Computational Modeling and Field Validation of Advanced Thermal System for Energy, Carbon and NOx Reduction
23 November 2021 • 10–11 a.m. EST
Most major corporations are implementing strict policies to eliminate or reduce the carbon and NOx emissions from fossil fuel–fired thermal manufacturing processes. The used of advanced thermal ceramic designs, computational combustion modeling and additive manufacturing provide extreme flexibility in simultaneously achieving efficiency improvements and emissions reduction. Computational modeling, laboratory testing and field validations will be presented showing efficiency gains of 85% with simultaneous NOx reduction of 15% to 50%.
1. Additive Manufacturing of Advanced Thermal Designs
Increasing energy efficiency reduces carbon emissions, but often at the price of increased NOx emissions that impacts the ozone layer. The use of additive manufacturing, or 3D printing, can be used to both effectively design advanced heat exchangers and retrofit low-NOx combustion devices in radiant tube and direct-fired combustion systems. The use of twisted tape and twist channel designs to increase both heat transfer surface area and coefficients will be presented. Efficiency gains from state-of-the-industry 70% to 85% can be realized. Furthering the used of additive manufactured advanced silicon carbide, a novel high-temperature flame splitting device will be discussed. NOx reductions on the order of 50% will be shown.
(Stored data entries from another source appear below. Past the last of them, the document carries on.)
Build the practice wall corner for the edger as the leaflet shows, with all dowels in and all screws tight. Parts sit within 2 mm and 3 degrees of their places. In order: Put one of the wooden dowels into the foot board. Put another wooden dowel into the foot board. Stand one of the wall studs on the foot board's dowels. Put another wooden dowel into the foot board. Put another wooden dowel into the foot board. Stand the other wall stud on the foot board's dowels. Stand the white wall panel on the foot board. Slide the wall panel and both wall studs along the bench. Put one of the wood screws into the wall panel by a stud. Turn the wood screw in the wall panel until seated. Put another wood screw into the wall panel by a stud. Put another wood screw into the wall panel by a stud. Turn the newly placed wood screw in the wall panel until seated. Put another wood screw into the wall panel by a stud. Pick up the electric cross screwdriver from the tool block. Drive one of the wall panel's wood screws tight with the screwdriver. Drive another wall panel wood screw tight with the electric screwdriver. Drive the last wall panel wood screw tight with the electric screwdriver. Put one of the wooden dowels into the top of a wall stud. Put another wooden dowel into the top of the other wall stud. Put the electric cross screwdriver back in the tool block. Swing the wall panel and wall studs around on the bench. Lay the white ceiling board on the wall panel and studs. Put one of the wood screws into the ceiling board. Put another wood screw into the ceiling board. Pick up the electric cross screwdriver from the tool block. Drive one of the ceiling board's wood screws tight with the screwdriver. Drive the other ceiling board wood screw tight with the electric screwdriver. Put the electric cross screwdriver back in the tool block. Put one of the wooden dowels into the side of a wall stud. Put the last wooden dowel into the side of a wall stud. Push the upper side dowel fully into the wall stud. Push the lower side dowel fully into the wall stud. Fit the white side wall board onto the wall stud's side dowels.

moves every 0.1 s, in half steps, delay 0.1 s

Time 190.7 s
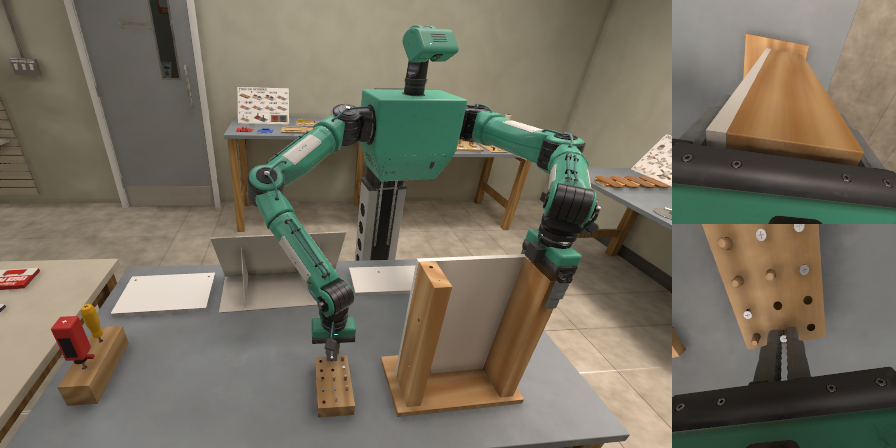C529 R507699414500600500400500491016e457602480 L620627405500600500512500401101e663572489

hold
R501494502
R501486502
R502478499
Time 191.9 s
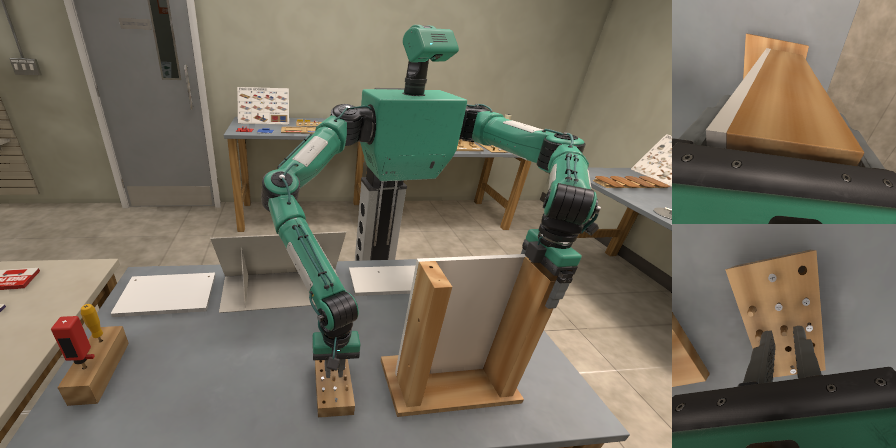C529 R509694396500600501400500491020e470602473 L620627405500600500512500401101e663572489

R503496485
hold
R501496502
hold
2. Computational Optimization of High Pre-Heat Combustion for Efficiency and NOx
Traditional methods of NOx reduction in combustion systems are generally limited to low-NOx burners (LNBs) utilized in combination with exhaust gas recirculation (EGR) or selective catalytic reduction using urea or ammonia injection. This presentation will discuss novel retrofit approaches using inserts to reduce NOx by managing combustion directly within the flame envelope. Advanced computational modeling converging both fluid flow, heat transfer and combustion simultaneously are used to optimize insert configurations and adapt the solution for specific burners. Examples will be shown where such strategies provide up to 50% NOx reduction with both traditional burner designs as well as LNBs utilizing EGR.
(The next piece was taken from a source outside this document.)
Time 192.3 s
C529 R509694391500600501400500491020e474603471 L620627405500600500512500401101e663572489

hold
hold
3. Laboratory and Field Validation for Energy, Carbon, and NOx Reduction
Even the most sophisticated computational models require feedback from both laboratory and field trials to refine the models accuracy. A stepwise method of applying additive manufactured advanced silicon carbide — twisted tape inserts, twisted channel heat exchangers and flame-splitting designs — will be presented for a radiant W-tube combustion system with a staged EGR burner. Laboratory testing was initially used to validate the computational model. After optimization, a field validation in a continuous annealing line showed combined energy reductions on the order of 20% with 15% direct NOx reduction. Secondary benefits of improved temperature uniformity and radiant tube heat release were observed. The results clearly demonstrate the ability to apply advanced heat exchanger technology for energy and carbon reduction while reducing NOx level.
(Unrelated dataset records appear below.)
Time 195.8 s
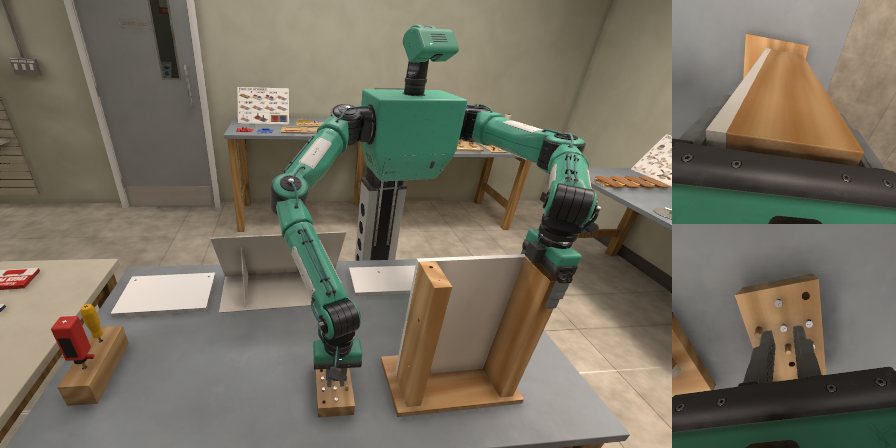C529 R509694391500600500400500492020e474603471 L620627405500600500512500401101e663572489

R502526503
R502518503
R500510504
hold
Tom Briselden, Saint-Gobain Performance Ceramics and Refractories
Tom Briselden is the global director of new business for Saint-Gobain’s Performance Ceramics and Refractories group. He works with the largest steel producers in the world to help reduce energy and emissions using advanced thermal ceramics, computational modeling and additive manufactured advanced silicon carbide. Briselden taught heat transfer, thermodynamics and fluid mechanics at The Pennsylvania State University for 10 years. Concurrently, he started a spinoff company, Spinworks, which, to date, supplied energy savings components to the steel industry with a cumulative 2-trillion-BTU-per-year impact and equivalent 117,000 tons of CO2. Spinworks was acquired by Saint-Gobain in 2017 and is continuing to accelerate the adoption of energy and emissions reducing technology for thermal manufacturing processes
Brad Nakanishi, Saint-Gobain Research Center, North America
Bradley Nakanishi has been with Saint-Gobain for three years. He manages R&D activities for Total Burner Solutions (TBS) and supports deployment of TBS technologies to new and existing process heating applications. He holds a Ph.D. in materials science and engineering from Massachusetts Institute of Technology.
Yunsik Jung, POSCO
Yunsik Jung received a bachelor’s and master’s degree in mechanical engineering, and has been working with POSCO for 17 years. Since 2004, he has served as team leader. Yunsik has been a customer for Saint-Gobain for Total Burner Solutions and other refractories solutions.